Among other things, the report said electrical prods should be used only as a last resort when human or animal safety is in jeopardy, and that they should never be used on a horse’s head or genitals.

“I thought it was ironic that while Bob Abbey was announcing the reforms I was filming the hot-shotting of the burros,” said Kathrens, an Emmy-award winning filmmaker who is the executive director of the Colorado-based Cloud Foundation, a nonprofit horse advocacy group.

Kathrens said she was about the length of two football fields away when, zooming in with her professional lenses, she captured the footage. The video showed the end points on the prods producing a shock when a wrangler lifted it into the air.

Most disturbing to Kathrens was that officials for the U.S. Agriculture Department and BLM were standing near the wranglers and witnessed the shocks but did nothing to interfere.

Kathrens said BLM officials told her privately they shared her concerns in that regard.

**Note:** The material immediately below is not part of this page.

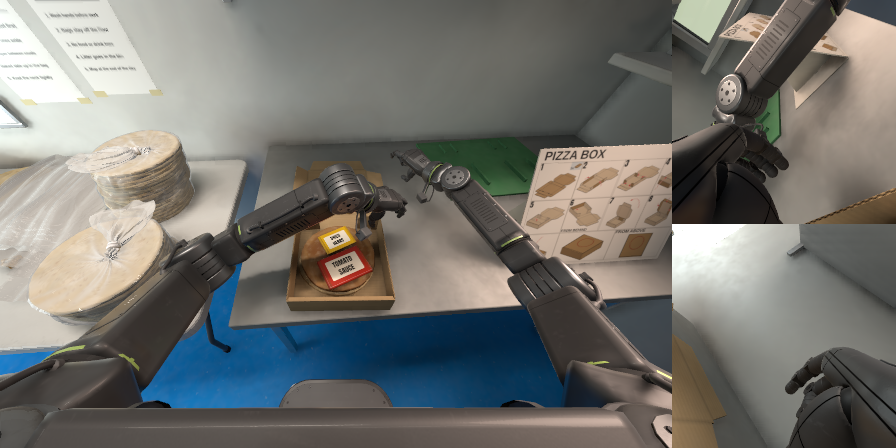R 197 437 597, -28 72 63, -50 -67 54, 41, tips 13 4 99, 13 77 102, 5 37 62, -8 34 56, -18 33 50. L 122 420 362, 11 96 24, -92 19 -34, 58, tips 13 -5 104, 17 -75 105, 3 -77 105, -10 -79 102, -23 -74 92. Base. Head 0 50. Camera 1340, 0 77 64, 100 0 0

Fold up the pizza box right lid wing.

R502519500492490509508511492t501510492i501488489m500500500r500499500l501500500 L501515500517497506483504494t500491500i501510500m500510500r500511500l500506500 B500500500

That’s where Lueders said agency workers have to do a better job.

Lueders delivered that message to several dozen employees in a video teleconference involving all of Nevada’s BLM offices last week, saying there’s no excuse for turning the other way if they get wind of any inhumane treatment of animals.

Lueders said, however, that it may be easier said than done when it comes to persuading workers to step up in what is often a controversial, and emotionally charged, situation.

But she said she believes her message got through.

“I made it very clear that is my expectation,” she said. “We have a lot of committed, passionate people here who care very much about the resource and the animals themselves. You can tell by that passion and professionalism that everyone takes it very seriously.”

Lisa Ross, a public affairs specialist for the BLM in Winnemucca, said Lueders’ words have been well received and will be taken seriously.

“It’s a very important message to hear,” Ross said. “It doesn’t mean that everything was wrong and now we are making it right. It’s just that it is important and everybody needs to be on the same page on this.”

About 33,000 wild horses freely roam 10 Western states — about half in Nevada. Another 41,000 are kept in government-funded facilities, including one in Herriman, Utah, that came under fire as a result of more video footage taken by horse protection advocates last spring.

A BLM task force asked to investigate issued a report in September confirming “unacceptable” conditions at the overcrowded facility where horses were forced to stand in a 4- to 8-inch deep mixture of mud and manure. BLM has since moved those animals elsewhere.

It was videotape of a helicopter either nudging or getting extremely close to a mustang in August during a roundup in northeast Nevada near the Utah line that prompted U.S. District Judge Howard McKibben to give BLM a stern lecture.

McKibben granted a temporary restraining order requiring helicopters to keep their distance from the galloping mustangs.

Lueders said it is important to remain open to criticism.

“I think we all learn more from each gather,” she said. “Each gather gives us another opportunity to improve what we do.”

Kathrens is among those who believe BLM officials are sincere and is optimistic real reform may soon follow on the range.

But Anne Novak, executive director of Protect Mustangs, based in Berkeley, Calif., isn’t so sure. She said there should be a moratorium on roundups until the agency proves they have mechanisms in place to guarantee safe and humane treatment of the horses.

“The BLM must take responsibility to train their contractors before turning wranglers loose with whips and cattle prods,” she said.